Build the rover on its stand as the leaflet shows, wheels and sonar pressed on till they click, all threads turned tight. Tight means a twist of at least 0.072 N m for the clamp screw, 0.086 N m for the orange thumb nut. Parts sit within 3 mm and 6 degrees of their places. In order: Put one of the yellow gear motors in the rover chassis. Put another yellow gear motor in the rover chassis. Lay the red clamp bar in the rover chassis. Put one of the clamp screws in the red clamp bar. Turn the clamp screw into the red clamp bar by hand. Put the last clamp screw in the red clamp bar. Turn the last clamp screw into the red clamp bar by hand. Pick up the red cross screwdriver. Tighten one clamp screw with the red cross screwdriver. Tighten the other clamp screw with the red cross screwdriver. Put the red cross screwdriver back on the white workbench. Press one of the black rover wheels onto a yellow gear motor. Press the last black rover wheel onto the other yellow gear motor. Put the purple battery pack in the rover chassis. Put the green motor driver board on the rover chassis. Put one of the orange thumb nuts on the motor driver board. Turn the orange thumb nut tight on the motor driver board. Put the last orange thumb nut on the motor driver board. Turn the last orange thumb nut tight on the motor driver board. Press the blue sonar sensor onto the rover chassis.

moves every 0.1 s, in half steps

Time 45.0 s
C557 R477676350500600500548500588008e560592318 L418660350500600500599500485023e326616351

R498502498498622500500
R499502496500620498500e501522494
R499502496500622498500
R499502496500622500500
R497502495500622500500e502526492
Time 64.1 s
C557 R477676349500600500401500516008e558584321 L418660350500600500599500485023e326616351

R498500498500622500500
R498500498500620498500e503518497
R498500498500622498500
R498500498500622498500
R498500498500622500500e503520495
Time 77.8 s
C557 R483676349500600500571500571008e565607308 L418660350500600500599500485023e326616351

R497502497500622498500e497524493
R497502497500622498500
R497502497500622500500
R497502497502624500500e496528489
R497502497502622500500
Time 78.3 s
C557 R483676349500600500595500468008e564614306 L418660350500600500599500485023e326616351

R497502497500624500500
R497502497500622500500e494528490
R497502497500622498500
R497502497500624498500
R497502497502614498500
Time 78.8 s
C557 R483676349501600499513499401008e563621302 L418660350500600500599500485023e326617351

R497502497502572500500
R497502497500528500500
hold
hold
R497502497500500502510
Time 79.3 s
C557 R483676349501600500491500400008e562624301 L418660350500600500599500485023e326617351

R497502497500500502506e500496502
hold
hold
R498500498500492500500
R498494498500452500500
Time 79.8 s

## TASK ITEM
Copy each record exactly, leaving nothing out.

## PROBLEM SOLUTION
Build the rover on its stand as the leaflet shows, wheels and sonar pressed on till they click, all threads turned tight. Tight means a twist of at least 0.072 N m for the clamp screw, 0.086 N m for the orange thumb nut. Parts sit within 3 mm and 6 degrees of their places. In order: Put one of the yellow gear motors in the rover chassis. Put another yellow gear motor in the rover chassis. Lay the red clamp bar in the rover chassis. Put one of the clamp screws in the red clamp bar. Turn the clamp screw into the red clamp bar by hand. Put the last clamp screw in the red clamp bar. Turn the last clamp screw into the red clamp bar by hand. Pick up the red cross screwdriver. Tighten one clamp screw with the red cross screwdriver. Tighten the other clamp screw with the red cross screwdriver. Put the red cross screwdriver back on the white workbench. Press one of the black rover wheels onto a yellow gear motor. Press the last black rover wheel onto the other yellow gear motor. Put the purple battery pack in the rover chassis. Put the green motor driver board on the rover chassis. Put one of the orange thumb nuts on the motor driver board. Turn the orange thumb nut tight on the motor driver board. Put the last orange thumb nut on the motor driver board. Turn the last orange thumb nut tight on the motor driver board. Press the blue sonar sensor onto the rover chassis.

moves every 0.1 s, in half steps

Time 45.0 s
C557 R477676350500600500548500588008e560592318 L418660350500600500599500485023e326616351

R498502498498622500500
R499502496500620498500e501522494
R499502496500622498500
R499502496500622500500
R497502495500622500500e502526492
Time 64.1 s
C557 R477676349500600500401500516008e558584321 L418660350500600500599500485023e326616351

R498500498500622500500
R498500498500620498500e503518497
R498500498500622498500
R498500498500622498500
R498500498500622500500e503520495
Time 77.8 s
C557 R483676349500600500571500571008e565607308 L418660350500600500599500485023e326616351

R497502497500622498500e497524493
R497502497500622498500
R497502497500622500500
R497502497502624500500e496528489
R497502497502622500500
Time 78.3 s
C557 R483676349500600500595500468008e564614306 L418660350500600500599500485023e326616351

R497502497500624500500
R497502497500622500500e494528490
R497502497500622498500
R497502497500624498500
R497502497502614498500
Time 78.8 s
C557 R483676349501600499513499401008e563621302 L418660350500600500599500485023e326617351

R497502497502572500500
R497502497500528500500
hold
hold
R497502497500500502510
Time 79.3 s
C557 R483676349501600500491500400008e562624301 L418660350500600500599500485023e326617351

R497502497500500502506e500496502
hold
hold
R498500498500492500500
R498494498500452500500
Time 79.8 s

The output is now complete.